Sirt3 overexpression alleviates hyperglycemia-induced vascular inflammation through regulating redox balance, cell survival, and AMPK-mediated mitochondrial homeostasis

, , , , , , & show all
Pages 341-349 | Received 01 Jul 2019, Accepted 21 Oct 2019, Published online: 04 Nov 2019
 

Abstract

Context: Sirtuin-3 (Sirt3), a NAD-dependent deacetylase, has been reported to be involved in many biological processes.

Objective: The present study aimed to investigate the effect and mechanism of Sirt3 on diabetic mice and human umbilical vein endothelial cells (HUVECs) under high glucose (HG) condition.

Materials and methods: HUVECs were cultured under HG and inflammation pathway was determined via qPCR, western blots, and immunofluorescence.

Results: Sirt3 expression was reduced in the progression of diabetic nephropathy.

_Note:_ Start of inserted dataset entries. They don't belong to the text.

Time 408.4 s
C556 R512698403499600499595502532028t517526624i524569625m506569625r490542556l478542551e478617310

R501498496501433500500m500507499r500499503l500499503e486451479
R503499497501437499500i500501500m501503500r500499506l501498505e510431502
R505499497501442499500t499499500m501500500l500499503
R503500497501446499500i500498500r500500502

Overexpression of Sirt3 sustains renal function and retard the development of diabetic nephropathy. Mechanistically, Sirt3 overexpression attenuated hyperglycemia-mediated endothelial cells apoptosis in kidney. Besides, Sirt3 overexpression repressed oxidative injury and blocked caspase-9-related apoptosis pathway. Moreover, we found that Sirt3 overexpression was associated with AMPK activation and the latter elevates PGC1α-related mitochondrial protective system, especially mitochondrial autophagy. Loss of opa1 and/or inhibition of AMPK could depress mitochondrial autophagy and exacerbates mitochondrial function, finally contributing to the death of human renal mesangial cells.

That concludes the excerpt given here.